如今的明宫宦官数量相对汉唐宋,数量并不多,相对历史上的明朝那就更少了,总共竟是不超过三百人。可人少不代表权位低,虽说大多数职司都分给了四十就必须退休出宫的女官,但司礼监却从开国太祖时延续至今,自小在内书堂中读书后,便拣选最优秀的随侍皇帝。

剩下的,便是各宫管事牌子。

但因为人数少,各家王府又严禁使用宦官,所以对于如今这大明朝的百姓来说,宦官相对罕见,寻常官员基本上看不到这些人的影子,民间就更不要说了,各种妖魔化的传言。

然而,从小长在乡下的张寿没机会打听这些。就算之前和朱莹以及那些贵介子弟朝夕相处时,那也没人会提到宦官,他就更加不可能好奇心过剩地去询问这个了。

所以,本着此大明朝非彼大明朝的原则,他也不知道这年头大太监该不该叫公公,干脆就客气一点儿:“原来是常总管,劳烦你刚刚这么跑一趟了。”

“不麻烦不麻烦。”常宁眉开眼笑,仿佛对张寿这称呼很满意似的,随即又解说道,“寿公子不必担心,也不是受邀来的人就都要下场做文章比试,您和那些寻常士子不同,一会儿您就坐着随便听听,评判一下。”

此时已经接近月华楼下的会场,张寿有常宁陪着,本来就显得显眼,再加上身后亦步亦趋如同跟班的邓小呆和齐良,还有面色沉静的阿六,自然有众多人朝他看了过来。

有幸被请到这里来的士人,自然都抱着一朝成名天下知的自信,再加上不许带随从,纵使有些人属于同一书社诗社,在这种场合也绝对不愿意为人附庸。所以,不免就有人觉得张寿后头那三人分外刺眼。

等到听清楚常宁的话,不免有认识的人三三两两互相打眼色。

居然是邀请来评判的,这莫非是哪位新崛起的选家?不对,看那少年的年纪,也不像是能评点士人制艺时文的选家啊?那么,是哪位名扬天下的选家嫡传子弟?

可京城之内有这样连永平公主也需要礼敬其子弟的选家吗?

又或者是哪家大儒子弟?

难不成,号称从来只重才学不重品貌的永平公主,居然也……看脸?

张寿只当那些恨不得犹如针刺的目光完全不存在,哂然一笑道:“我对时文一窍不通,也从没打算下科场考个功名,倒是我这个学生才刚考过了县试府试,比我这个说是老师的还强些。劳烦常总管替我禀告永平公主,我今天只带了眼睛和耳朵,评判两个字就不要再提了。”

没料到张寿竟然再次坚称不懂时文,齐良不禁暗自犯嘀咕。下一刻,他就只见前头那位圆滚滚的常总管突然转过身来瞥了自己一眼,甚至还笑吟吟点了点头。

他不禁有些不知所措,等到常宁回过头去,他这才意识到,张寿又不曾特意对人点明他和邓小呆还有阿六到底谁是谁,这位常总管到底怎么分辨出自己的?

然而,下一刻,他就没工夫去想这些了,因为张寿那说话的声音不小,四面八方的人都听到了,一时间射过来的目光倏然间有如实质,其中不少都集中在他身上,其中有些分明带着恶意。

本来就第一次经历这种大场面的齐良,顿时头皮发麻,直到一旁邓小呆极其淡定地嘟囔了一声:“怕什么,你当那些家伙是泥雕木塑就行了!”

见齐良愕然看过来,邓小呆就嘿嘿笑道:“想当初我被王府尹和葛太师先后提溜过去时,后来府衙里人人都是这样看我的,我最初还怕得不得了,可一来二去习惯了,也就不当一回事了。
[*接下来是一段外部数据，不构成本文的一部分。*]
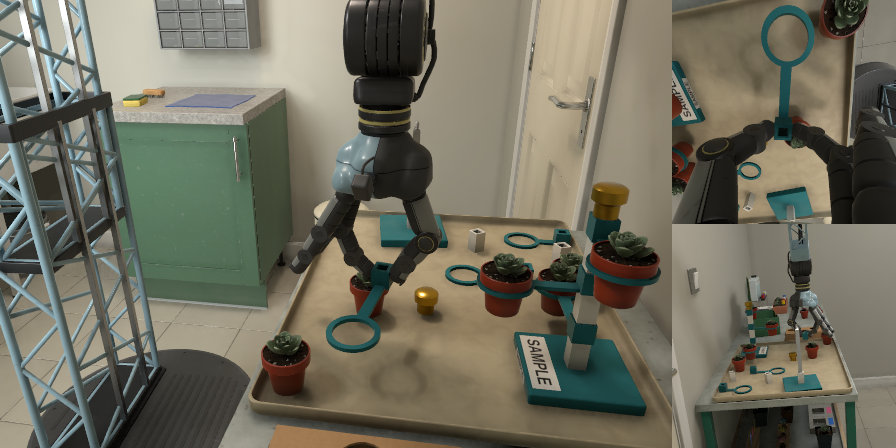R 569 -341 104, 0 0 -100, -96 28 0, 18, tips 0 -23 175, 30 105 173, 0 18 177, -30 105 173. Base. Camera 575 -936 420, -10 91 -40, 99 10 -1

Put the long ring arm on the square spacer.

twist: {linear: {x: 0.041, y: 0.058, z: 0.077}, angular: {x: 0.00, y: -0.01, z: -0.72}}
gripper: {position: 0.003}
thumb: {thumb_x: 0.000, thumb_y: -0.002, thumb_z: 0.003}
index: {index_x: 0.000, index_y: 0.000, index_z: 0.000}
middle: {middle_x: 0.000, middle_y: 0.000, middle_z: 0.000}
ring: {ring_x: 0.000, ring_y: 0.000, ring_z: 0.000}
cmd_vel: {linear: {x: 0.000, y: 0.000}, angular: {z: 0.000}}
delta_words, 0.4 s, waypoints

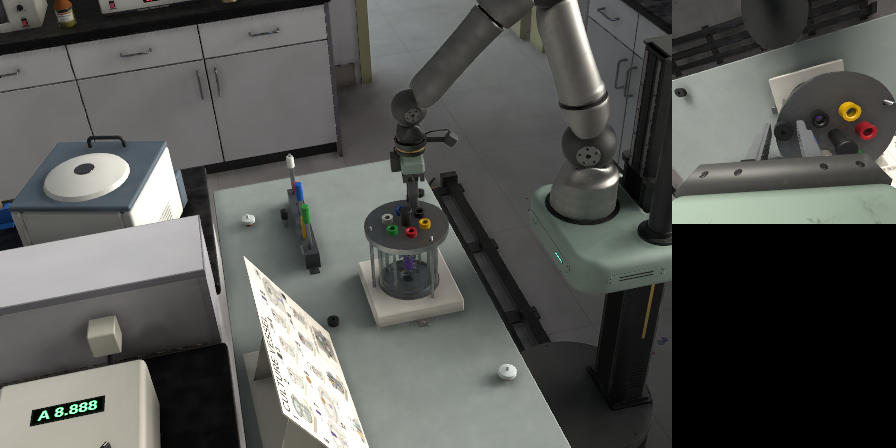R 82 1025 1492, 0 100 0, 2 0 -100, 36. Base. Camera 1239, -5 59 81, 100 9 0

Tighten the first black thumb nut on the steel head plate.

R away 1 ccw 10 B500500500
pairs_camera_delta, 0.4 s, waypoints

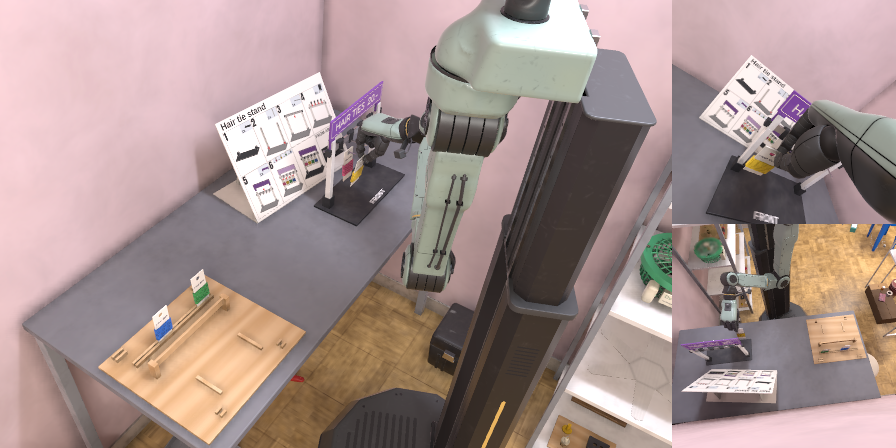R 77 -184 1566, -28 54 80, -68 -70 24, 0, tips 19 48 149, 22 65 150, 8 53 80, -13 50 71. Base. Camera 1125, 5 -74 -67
这些家伙顶多也就是散布坏话,还能咬你一口吗?”

“可我考了府试第七,不是已经有人在非议了?”

“那有什么,天塌了,有王府尹这种高个的顶着!”

张寿听到后头两个小子竟然开始胡说八道了起来,不禁又好气又好笑。可当他发现起头还浑身僵硬的齐良整个人都松弛了下来,只能暗叹从前呆呆的邓小呆到了府衙之后,竟是变得油滑且韧性十足了。
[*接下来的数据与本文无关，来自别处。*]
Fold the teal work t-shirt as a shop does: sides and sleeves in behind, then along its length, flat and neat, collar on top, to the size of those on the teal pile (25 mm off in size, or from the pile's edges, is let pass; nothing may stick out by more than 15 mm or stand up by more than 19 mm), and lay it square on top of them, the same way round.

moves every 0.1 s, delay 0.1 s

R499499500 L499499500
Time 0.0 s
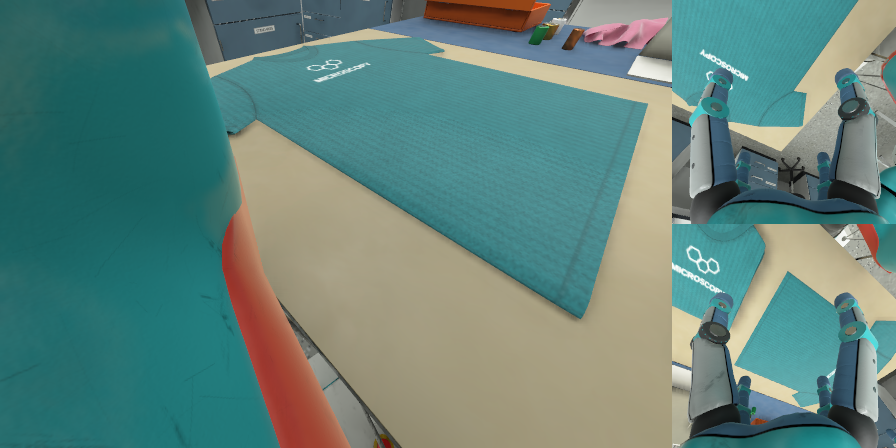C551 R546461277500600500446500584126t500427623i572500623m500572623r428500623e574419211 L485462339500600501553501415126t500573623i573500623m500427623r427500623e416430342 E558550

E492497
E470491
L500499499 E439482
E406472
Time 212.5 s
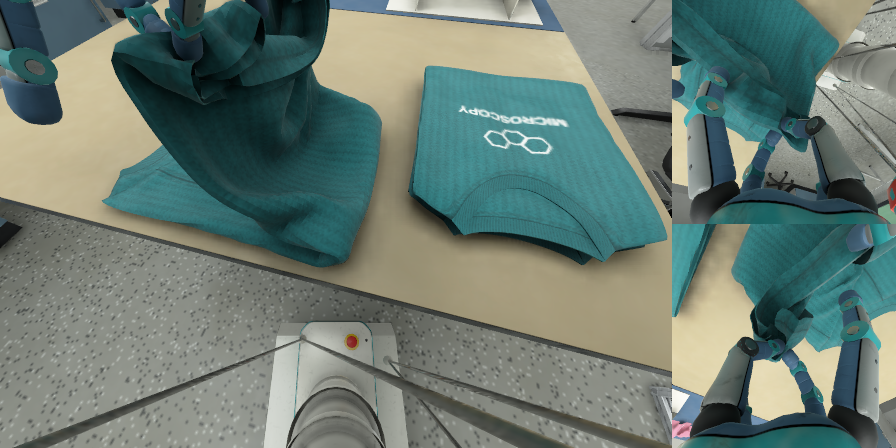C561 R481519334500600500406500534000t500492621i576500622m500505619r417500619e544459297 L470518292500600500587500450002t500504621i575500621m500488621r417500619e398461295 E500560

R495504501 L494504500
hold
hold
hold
然而,眼见他刚刚明确回绝,常宁却打哈哈不肯给个明确回复。当下他便停下脚步,淡淡地说:“常总管如果不愿意,那我只能让阿六求见赵国太夫人了。对于我来说,算经十书算是略通,经史顶多只能算是粗通,时文那是一窍不通,听个热闹可以,评点还是免了。”

“原来大名鼎鼎的葛门弟子张郎君,也会害怕贻笑方家。既然如此,教应试下科场的学生,你就不怕误人子弟吗?”
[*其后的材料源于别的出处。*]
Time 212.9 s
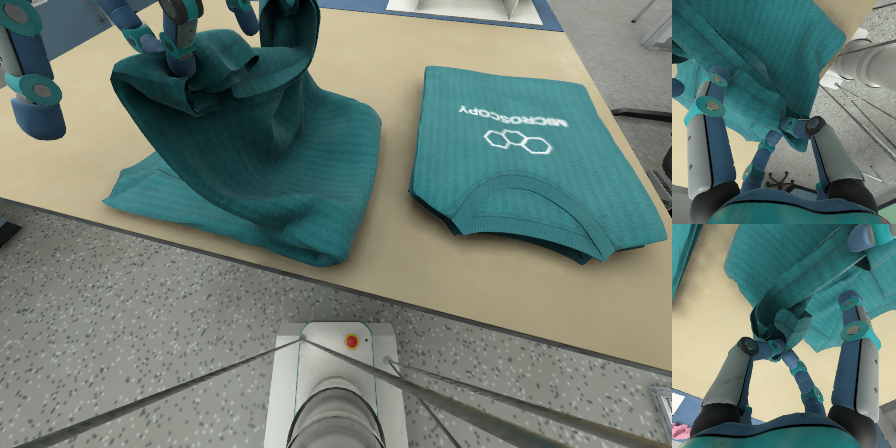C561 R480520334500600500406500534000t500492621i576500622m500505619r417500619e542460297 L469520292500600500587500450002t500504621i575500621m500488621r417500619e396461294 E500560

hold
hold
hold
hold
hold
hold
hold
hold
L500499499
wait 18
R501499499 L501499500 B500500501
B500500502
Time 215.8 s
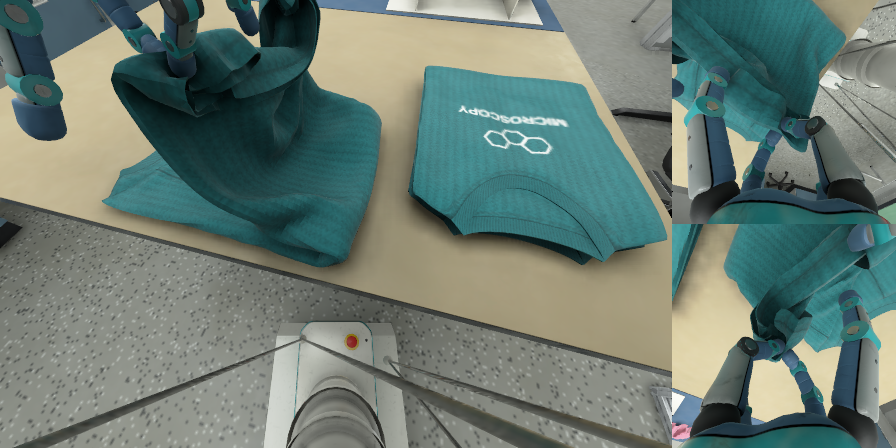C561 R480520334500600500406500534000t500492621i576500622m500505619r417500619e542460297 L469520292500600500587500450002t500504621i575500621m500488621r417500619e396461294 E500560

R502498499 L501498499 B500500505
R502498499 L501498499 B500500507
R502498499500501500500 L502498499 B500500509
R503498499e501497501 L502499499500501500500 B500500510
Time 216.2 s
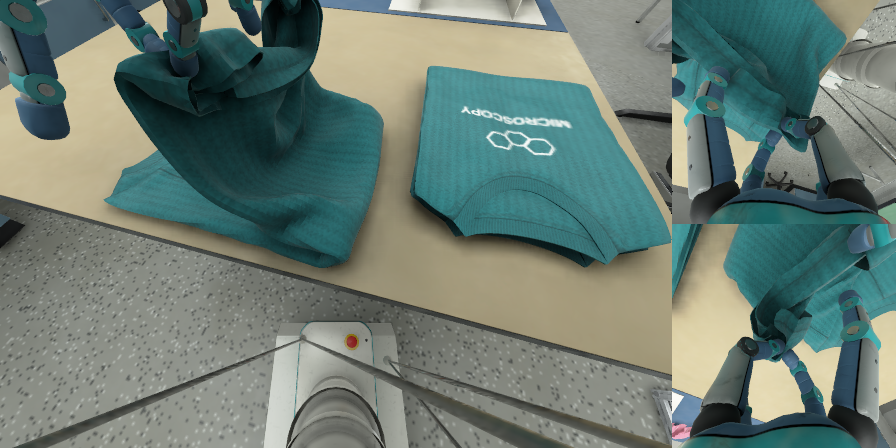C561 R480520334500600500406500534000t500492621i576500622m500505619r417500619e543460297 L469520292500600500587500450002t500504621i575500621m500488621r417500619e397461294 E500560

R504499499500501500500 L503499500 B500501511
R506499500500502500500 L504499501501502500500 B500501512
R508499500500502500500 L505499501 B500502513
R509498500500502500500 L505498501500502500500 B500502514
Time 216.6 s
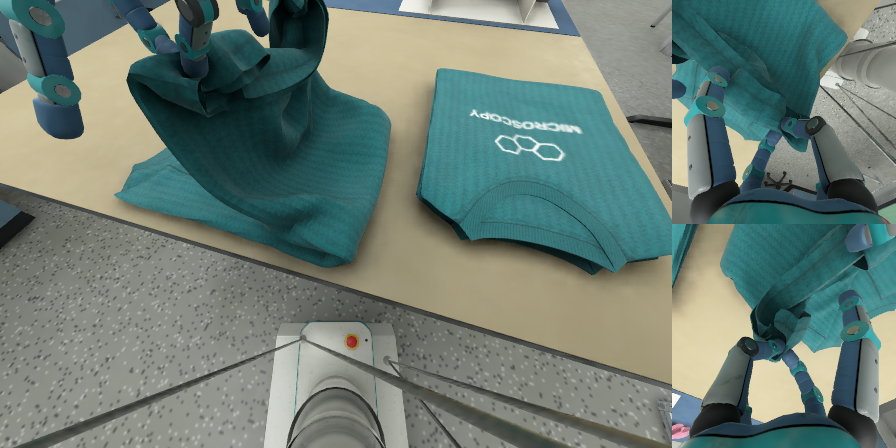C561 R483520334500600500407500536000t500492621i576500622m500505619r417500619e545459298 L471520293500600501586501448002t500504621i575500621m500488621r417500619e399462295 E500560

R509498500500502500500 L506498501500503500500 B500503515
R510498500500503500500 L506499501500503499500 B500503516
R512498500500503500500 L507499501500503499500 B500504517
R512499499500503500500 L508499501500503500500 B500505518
听到这突如其来的讽刺,张寿连眼睛都没抬一下,更不要说循声望去了。他头也不回地对身后的齐良笑道:“小齐,听听,人家觉得你被我耽误了呢!要不要改投名师?如此,也许回头就不会有人揪着你那府试的名次不放了。”

齐良却没张寿这么淡定,他朝说话的人望去,见那是个留着老鼠胡子的中年人,此时看向自己的眼神中还满是倨傲,他一气之下,不假思索地说:“一日为师,终生为父。若不是小先生,我别说继续读书,连日子都过不下去了,要说误人子弟……哼!”

也不知道是之前被邓小呆一番话给撺掇的,还是被张寿这打趣给撩拨起了心火,此时此刻的齐良,竟是把眼前这一大堆人当成了翠筠间里被自己骂惯了的贵介子弟!

当下,连日以来当惯了大师兄的齐良便昂首挺胸地说:“要说误人子弟,我爹当年也不知道看了多少时文选集,结果却依旧每考必定名落孙山,这不是误人子弟是什么?还是此次见了葛祖师,我这才知道,所谓一叶障目,不见泰山到底是什么意思!”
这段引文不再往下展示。